Rozdział 5 Będę twoja

722 57 0
                                    


Postanowiłam od razu poinformować Nick o mojej decyzji. Skoro już taką podjęłam, po co dłużej zwlekać. 

Ciekawe jakie niespodzianki napisze dla mnie los oraz czy nie pożałuję swojej decyzji. Zapewne zraniłam ty Josha, ale on na szczęście nie był zły i zrozumiał mój wybór. Choć nie było to dla niego łatwe. Zaskoczył mnie jedynie swoim pytaniem. Czy na pewno pokochałam odpowiedniego brata? Czyżby to miało znaczyć, że Josh również darzył mnie uczuciem? A jeśli tak było, dlaczego nie powiedział wcześniej tylko pozwolił na taki obrót spraw. Pewnie myślał, że to i tak nic nie zmieni, więc po co o tym mówić. Ale przecież nigdy nie wiadomo jak potoczy się czyjeś życie. Skąd mógł wiedzieć, że na przykład nie wybiorę jego.

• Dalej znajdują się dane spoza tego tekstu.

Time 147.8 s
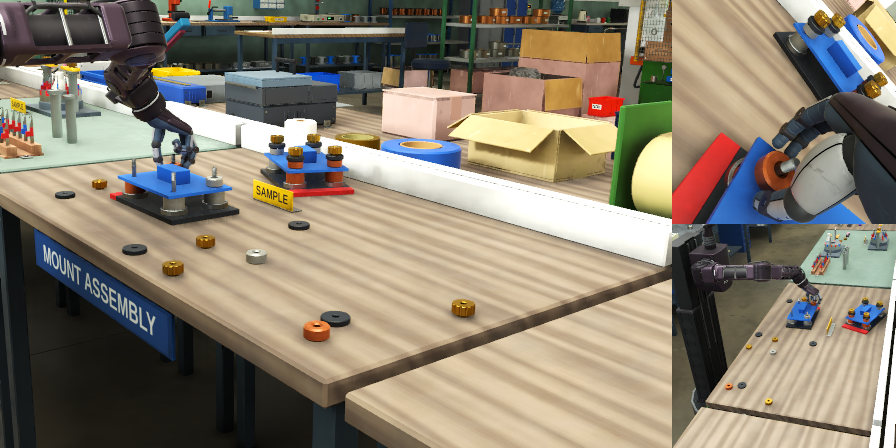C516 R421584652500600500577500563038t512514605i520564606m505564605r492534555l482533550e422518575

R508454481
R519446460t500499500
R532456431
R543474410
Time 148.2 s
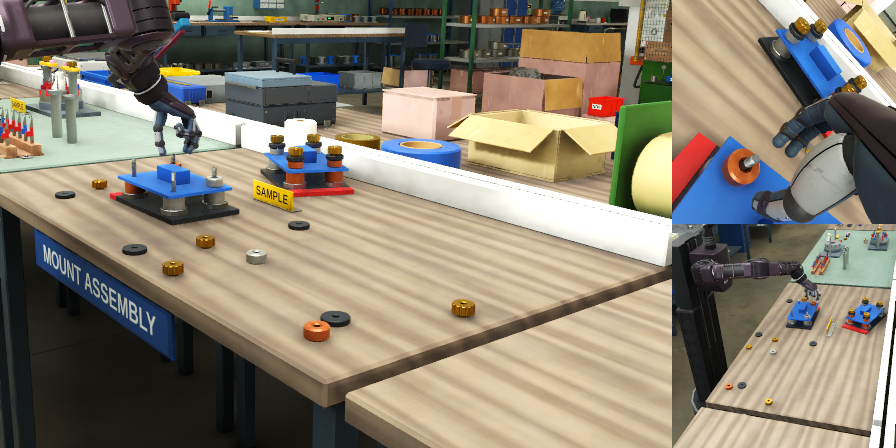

Nickowi zostałam obiecana. Czyli jakby przypieczętowałam swój los jako jego kobieta. Jednakże to nie znaczy, że nic nie można zmienić w tym kierunku. Gdyby wcześniej wyznał mi swoje uczucia zamiast je przede mną kryć. Może teraz byłoby inaczej. Może to Nicka bym prosiła, aby się do mnie nie zbliżał zamiast Josha. Lecz decyzja została już podjęta i teraz nie ma innej drogi jak iść na przodem. Nie cofnę się i nie naprawię wyrządzonych szkód. Choćbym chciała to tak nie działa.

Skierowałam się do pokoju Nicka. Zapukałam i poczekałam, aż pozwoli mi wejść.

-Proszę - usłyszałam głos mężczyzny.

Pewnym krokiem weszłam do środka. Siedział przy biurku i pisał coś w skupieniu na komputerze. Nawet nie zauważył, kiedy weszłam do środka.

-Nie przeszkadzam? - wolałam się upewnić, zanim cokolwiek powiedziałam. Ponieważ ja się jeszcze nagadam, a on i tak nic z tego nie usłyszy, więc szkoda mych słów.

-Nie - zamknął laptopa i odwrócił się w moim kierunku.

-Co cię do mnie sprowadza? - podeszłam bliżej.

-Chciałam ci coś powiedzieć - położyłam dłoń na jego ramieniu, a on spojrzał na mnie lekko zaskoczony.

-Chcę spróbować - powiedziałam pewnym siebie głosem.

-Naprawdę?

-Tak. Nie chcę potem żałować, że nie spróbowałam - uśmiechnęłam się.

Chłopak ujął moją dłoń, złożył na niej delikatny pocałunek, po czym jednym zgrabnym gestem posadził mnie sobie na kolanach.

-Od dziś będę tylko twoja, a nikt inny się do mnie nie zbliży - objął mnie w talii.

-Nawet nie wiesz jak się cieszę - pocałował mnie.

-Nie wiem czy rozbudziłeś moje serce. Ale wiem, że darzę cię jakimś uczuciem, które nie chcę byś był daleko ode mnie - spojrzał na mnie z zaciekawieniem.

-Kiedy za długo nie ma cię w pobliżu, tęsknię za twoją obecnością. Uwielbiam, gdy mnie całujesz, wciąż mi mało twych pocałunków. Tęsknię za dotykiem, który przyprawia mnie o przyjemne dreszcze. Smutno mi, gdy nie widzę twojego uśmiechu, a nawet brakuję mi twoich narzekań. Pragnę być zawsze blisko ciebie, nie chcę byś był z dala ode mnie. W takich momentach boli mnie serce - kontynuowałam swoją wypowiedź.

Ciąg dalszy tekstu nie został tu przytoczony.